Now, it is stipulated in this case that the Secretary of the Interior has never approved the selection by the railroad company of the land here in question to supply deficiencies in place limits. So that when Sjoli settled upon the land it was, so far as the railroad company was concerned, part of the unappropriated public lands open to settlement under the homestead laws. The railroad company had no direct legal interest in it. The company's unapproved selections did not, therefore, stand in the way of the lands being occupied and entered under the homestead laws. The mere filing of its lists of selections of indemnity *569 lands did not have the effect to exclude them from occupancy under the preemption or homestead laws. On the contrary, notwithstanding the filing of such lists, they remained open, as before, to settlement or occupancy under those laws, until the selections were formally approved by the Secretary of the Interior and the lands withdrawn from settlement or sale. No such approval ever occurred.

It results that the patent issued to Sjoli is evidence of the better title and must prevail. His settlement upon the land, with the intention to perfect his title under the homestead laws, was not in violation of the act of 1864. On the contrary, he thereby acquired, within the meaning of the act of 1864, a claim upon the land which was perfected by the patent issued to him by the United States. The learned state court erred in not so holding and in adjudging that the Northern Pacific Railway Company acquired an interest in the land immediately upon filing its list of selections, and that the defendant in error was the owner of it. The relief asked by the plaintiff should have been granted.
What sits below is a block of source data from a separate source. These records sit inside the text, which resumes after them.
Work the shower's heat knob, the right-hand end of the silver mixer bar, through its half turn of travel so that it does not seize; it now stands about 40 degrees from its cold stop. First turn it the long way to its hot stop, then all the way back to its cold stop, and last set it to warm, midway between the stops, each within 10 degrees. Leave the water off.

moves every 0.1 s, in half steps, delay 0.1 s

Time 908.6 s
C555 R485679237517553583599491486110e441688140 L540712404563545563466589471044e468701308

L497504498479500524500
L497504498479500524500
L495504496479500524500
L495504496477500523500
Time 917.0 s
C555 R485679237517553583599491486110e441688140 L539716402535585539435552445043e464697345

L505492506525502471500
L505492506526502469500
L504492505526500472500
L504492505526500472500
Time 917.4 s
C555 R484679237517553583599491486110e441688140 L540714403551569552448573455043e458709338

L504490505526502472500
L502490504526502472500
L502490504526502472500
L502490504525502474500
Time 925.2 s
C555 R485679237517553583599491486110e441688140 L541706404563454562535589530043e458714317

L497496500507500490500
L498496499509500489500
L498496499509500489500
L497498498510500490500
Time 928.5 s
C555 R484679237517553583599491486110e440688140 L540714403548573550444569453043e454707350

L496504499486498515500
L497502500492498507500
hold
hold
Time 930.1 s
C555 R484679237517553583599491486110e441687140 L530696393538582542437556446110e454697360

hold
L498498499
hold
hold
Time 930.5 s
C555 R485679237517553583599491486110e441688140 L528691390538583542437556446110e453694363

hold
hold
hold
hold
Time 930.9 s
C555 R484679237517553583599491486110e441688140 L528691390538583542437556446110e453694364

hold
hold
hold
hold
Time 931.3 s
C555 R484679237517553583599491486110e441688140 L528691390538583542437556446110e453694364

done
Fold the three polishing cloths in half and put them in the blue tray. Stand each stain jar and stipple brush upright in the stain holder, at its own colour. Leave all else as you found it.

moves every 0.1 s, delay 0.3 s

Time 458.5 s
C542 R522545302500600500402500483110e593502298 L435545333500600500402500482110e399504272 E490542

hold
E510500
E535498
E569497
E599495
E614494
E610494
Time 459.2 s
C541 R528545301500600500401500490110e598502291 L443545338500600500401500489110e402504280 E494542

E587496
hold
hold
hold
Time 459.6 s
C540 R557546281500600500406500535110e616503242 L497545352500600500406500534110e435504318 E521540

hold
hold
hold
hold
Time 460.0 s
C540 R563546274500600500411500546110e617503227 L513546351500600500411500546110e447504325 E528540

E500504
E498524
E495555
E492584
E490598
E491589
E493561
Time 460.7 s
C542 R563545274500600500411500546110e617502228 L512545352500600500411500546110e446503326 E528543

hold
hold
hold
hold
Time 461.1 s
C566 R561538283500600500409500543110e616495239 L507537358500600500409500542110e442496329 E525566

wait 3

The judgment of the Supreme Court of Minnesota is reversed and the cause remanded for further proceedings not inconsistent with this opinion. Reversed.

MR. JUSTICE BREWER did not participate in the decision of this case.

NOTES

[1] Hewitt v. Schultz, 180 U.S. 139; Nelson v. Northern Pacific Railway, 188 U.S. 108; United States v. Northern Pacific Railroad Co., 152 U.S. 284, 296; Northern Pacific Railroad v. Sanders, 166 U.S. 620, 634, 635; Menotti v. Dillon, 167 U.S. 703; United States v. Oregon & California Railroad, 176 U.S. 28, 42; St. Paul Railroad v. Northern Pacific Railroad, 139 U.S. 1, 5; St. Paul, Sioux City &c. Railroad v. Winona &c. Railroad, 112 U.S. 720, 726; M., K. & T. Ry. Co. v. Kansas Pacific Ry., 97 U.S. 491, 501; Cedar Rapids & M.R.R. Co. v. Herring, 110 U.S. 27; Grinnell v. Railroad Co., 103 U.S. 739; Kansas Pacific R.R. Co. v. Atchison, Topeka & Santa Fe, 112 U.S. 414; Wilcox v. Eastern Oregon Land Co., 176 U.S. 51; Northern Pacific Railroad v. Miller, 7 L.D. 100; Northern Pacific R.R. v. Davis, 19 L.D. 87, 90; Spicer v. Northern Pacific R.R. Co., 10 L.D. 440, 443; Northern Pacific R.R. Co. v. McCrimmon, 12 L.D. 554; Northern Pacific R.R. Co. v. Plumb, 16 L.D. 80.